00:13 bpye has joined #asahi-gpu

00:14 <chrisf> i would be careful about things that you never see the metal compiler do -- they may well not actually work in silicon

00:15 <chrisf> there's always stuff that doesnt work

00:15 <DarkShadow44> Sure thing, but that's where tests come in, no?

00:16 <chrisf> if you can show it does work then great

00:16 <DarkShadow44> I mean, I wouldn't necessarily use it, but it'd be good to know, IMHO

00:16 <DarkShadow44> no unknown bits is best

00:16 <DarkShadow44> although I gotta admit, I don't understand in having the benefit of having variable length instructions like that

00:17 <DarkShadow44> I thought an advantage of, for example, ARM was easier decoding due to fix lengths

00:17 <chrisf> tradeoffs

00:18 <Yuzu> variable length ops = higher density (typically, if done right)

00:18 <chrisf> apple does appear willing to spend area making things not suck

00:19 <DarkShadow44> yeah, easier on the cache

00:21 odmir_ has joined #asahi-gpu

00:21 <chrisf> oh, i guess the reason i might not have seen short load/store is i dont have examples of the packed cases

00:22 <chrisf> and so `mask` is always in play in the examples i have

00:22 <DarkShadow44> mh, it's a bit odd that the mask is one of the parts that are cut off

00:22 <DarkShadow44> need to make tests for that

00:24 odmir has quit [Ping timeout: 240 seconds]

00:41 <bloom> that especially matters since G13 is a pure scalar arch, yet it's designed for graphics (vector) workloads

00:41 <bloom> If you

00:41 <bloom> 're not careful about code density, you'll blow through your i-cache budget

00:42 <bloom> (Since everything is 4x worse over in graphics land, since you repeat the same instruction a bunch of times.)

00:42 <bloom> Different vendors cope with this in different ways.

00:42 <bloom> Older GPU arches were genuinely vector, some newer ones (GCN, Bifrost) have a fp16vec2 thing going on, special oddball handling goes to Adreno which has a special "repeat N times" modifier :-p

00:43 <DarkShadow44> huh, interesting

00:43 <DarkShadow44> what exactly is that "fp16vec2" thing?

00:43 <bloom> It's.. cute

00:44 <bloom> Some AMD and Mali GPUs are scalar for 32-bit instructions, but allow 2 channel 16-bit vectors (what AMD markets as rapid packed math or sth)

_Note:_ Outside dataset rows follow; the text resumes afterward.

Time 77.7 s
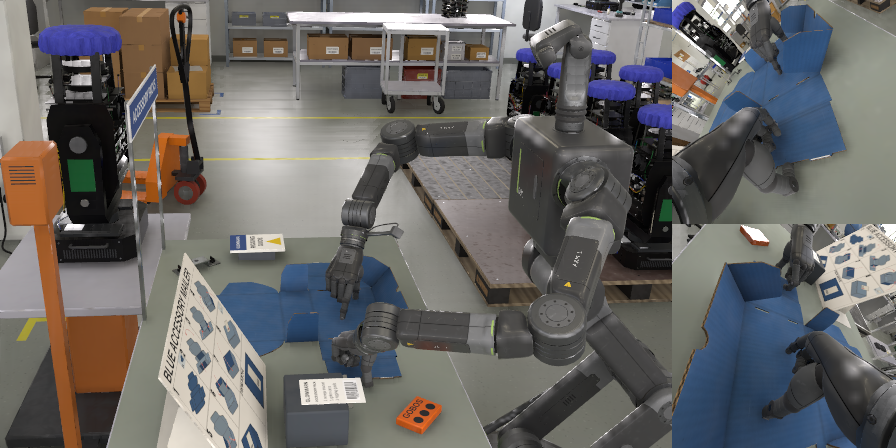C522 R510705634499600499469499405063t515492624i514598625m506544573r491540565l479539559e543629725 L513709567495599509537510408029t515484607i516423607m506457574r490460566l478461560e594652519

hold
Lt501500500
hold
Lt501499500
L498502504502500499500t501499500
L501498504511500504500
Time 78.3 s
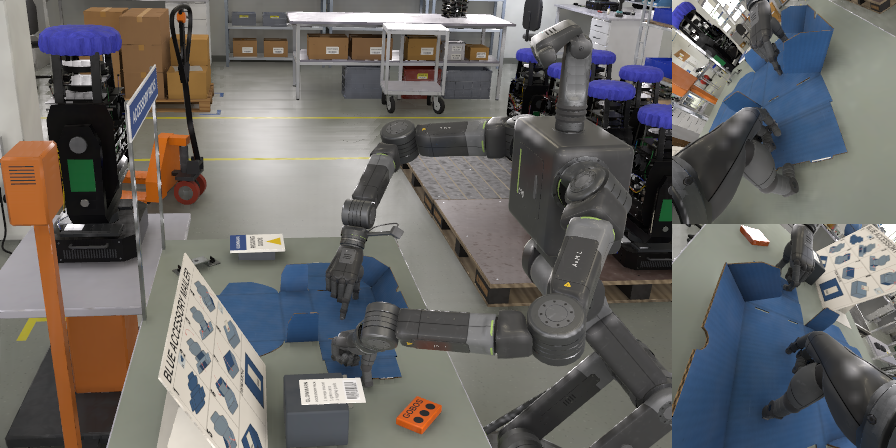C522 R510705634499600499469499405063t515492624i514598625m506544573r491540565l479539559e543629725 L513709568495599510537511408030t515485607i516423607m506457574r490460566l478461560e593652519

00:45 <bloom> For Mali, even have 4 channel 8-bit vectors targeting ML workloads

00:45 <bloom> It follows naturally from 32-bit arithmetic. I.e. packed 2x16-bit add is the same as 32-bit add up to handling of carry bits.

00:46 <bloom> ^ integer

00:46 <bloom> and fp16 is so much cheaper in hw than fp32 that it again works out

00:46 <bloom> So in theoretical benchmarks, it means a 2x reduction in cycle count for 16-bit vs 32-bit workloads

00:46 <bloom> ...in theory. In practice it's a pain for compilers, sometimes more so than plain old vec4 hardware.

00:47 <bloom> Code like `a.xy + b.xz` can't be vectorized (exercise: why not?)

00:47 <DarkShadow44> mh, I see

00:48 <bloom> Anyway, G13 does *not* work this way.

00:48 <DarkShadow44> heh, should make things easier

00:48 <bloom> Indeed.

00:49 <bloom> I really hate how inactive I've been

00:49 <bloom> Dealing with personal stuff but still :<

00:51 <DarkShadow44> I know that feeling

00:54 <bloom> What are your relevant interests ?

01:05 <DarkShadow44> What do you mean?

01:42 odmir_ has quit [Remote host closed the connection]

01:42 odmir has joined #asahi-gpu

01:47 odmir has quit [Ping timeout: 260 seconds]

02:00 JusticeEX has joined #asahi-gpu

02:20 Emantor has quit [Quit: ZNC - http://znc.in]

02:20 Emantor has joined #asahi-gpu

03:26 phiologe has quit [Ping timeout: 250 seconds]

03:26 phiologe has joined #asahi-gpu

04:03 odmir has joined #asahi-gpu

04:08 odmir has quit [Ping timeout: 265 seconds]

06:06 rwhitby has quit [Ping timeout: 258 seconds]

06:22 TheJollyRoger has quit [Remote host closed the connection]

06:22 TheJollyRoger has joined #asahi-gpu

06:56 TheJollyRoger has quit [Remote host closed the connection]

06:59 TheJollyRoger has joined #asahi-gpu

08:21 rwhitby has joined #asahi-gpu

10:37 zkrx has quit [Ping timeout: 265 seconds]

10:46 zkrx has joined #asahi-gpu

10:55 rwhitby has quit [Ping timeout: 258 seconds]

11:52 JusticeEX has quit [Ping timeout: 240 seconds]

16:06 Necrosporus has quit [Read error: Connection reset by peer]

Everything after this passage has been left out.